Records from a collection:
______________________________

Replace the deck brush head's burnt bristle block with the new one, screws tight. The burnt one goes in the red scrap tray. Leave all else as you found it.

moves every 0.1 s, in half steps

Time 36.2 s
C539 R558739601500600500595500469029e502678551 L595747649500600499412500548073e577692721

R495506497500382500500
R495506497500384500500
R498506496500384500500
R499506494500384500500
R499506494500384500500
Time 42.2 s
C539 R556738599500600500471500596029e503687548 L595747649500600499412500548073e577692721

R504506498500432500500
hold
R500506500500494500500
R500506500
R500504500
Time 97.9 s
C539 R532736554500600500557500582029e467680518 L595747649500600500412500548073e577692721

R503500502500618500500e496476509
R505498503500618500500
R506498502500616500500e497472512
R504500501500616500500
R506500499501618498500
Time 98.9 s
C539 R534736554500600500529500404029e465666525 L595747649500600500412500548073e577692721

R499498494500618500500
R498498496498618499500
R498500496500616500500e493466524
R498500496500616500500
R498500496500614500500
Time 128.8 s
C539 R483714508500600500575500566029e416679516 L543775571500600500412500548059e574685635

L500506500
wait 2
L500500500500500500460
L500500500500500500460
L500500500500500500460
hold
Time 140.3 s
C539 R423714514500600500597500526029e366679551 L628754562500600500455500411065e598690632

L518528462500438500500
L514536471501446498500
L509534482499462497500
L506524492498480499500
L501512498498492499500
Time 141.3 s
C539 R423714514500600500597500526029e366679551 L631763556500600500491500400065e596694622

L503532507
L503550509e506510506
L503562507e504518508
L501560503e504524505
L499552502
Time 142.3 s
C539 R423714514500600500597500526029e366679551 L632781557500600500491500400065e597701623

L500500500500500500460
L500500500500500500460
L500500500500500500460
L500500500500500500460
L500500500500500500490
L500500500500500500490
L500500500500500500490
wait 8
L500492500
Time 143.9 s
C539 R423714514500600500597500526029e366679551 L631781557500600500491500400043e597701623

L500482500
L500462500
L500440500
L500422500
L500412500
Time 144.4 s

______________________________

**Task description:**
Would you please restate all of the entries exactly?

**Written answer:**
Replace the deck brush head's burnt bristle block with the new one, screws tight. The burnt one goes in the red scrap tray. Leave all else as you found it.

moves every 0.1 s, in half steps

Time 36.2 s
C539 R558739601500600500595500469029e502678551 L595747649500600499412500548073e577692721

R495506497500382500500
R495506497500384500500
R498506496500384500500
R499506494500384500500
R499506494500384500500
Time 42.2 s
C539 R556738599500600500471500596029e503687548 L595747649500600499412500548073e577692721

R504506498500432500500
hold
R500506500500494500500
R500506500
R500504500
Time 97.9 s
C539 R532736554500600500557500582029e467680518 L595747649500600500412500548073e577692721

R503500502500618500500e496476509
R505498503500618500500
R506498502500616500500e497472512
R504500501500616500500
R506500499501618498500
Time 98.9 s
C539 R534736554500600500529500404029e465666525 L595747649500600500412500548073e577692721

R499498494500618500500
R498498496498618499500
R498500496500616500500e493466524
R498500496500616500500
R498500496500614500500
Time 128.8 s
C539 R483714508500600500575500566029e416679516 L543775571500600500412500548059e574685635

L500506500
wait 2
L500500500500500500460
L500500500500500500460
L500500500500500500460
hold
Time 140.3 s
C539 R423714514500600500597500526029e366679551 L628754562500600500455500411065e598690632

L518528462500438500500
L514536471501446498500
L509534482499462497500
L506524492498480499500
L501512498498492499500
Time 141.3 s
C539 R423714514500600500597500526029e366679551 L631763556500600500491500400065e596694622

L503532507
L503550509e506510506
L503562507e504518508
L501560503e504524505
L499552502
Time 142.3 s
C539 R423714514500600500597500526029e366679551 L632781557500600500491500400065e597701623

L500500500500500500460
L500500500500500500460
L500500500500500500460
L500500500500500500460
L500500500500500500490
L500500500500500500490
L500500500500500500490
wait 8
L500492500
Time 143.9 s
C539 R423714514500600500597500526029e366679551 L631781557500600500491500400043e597701623

L500482500
L500462500
L500440500
L500422500
L500412500
Time 144.4 s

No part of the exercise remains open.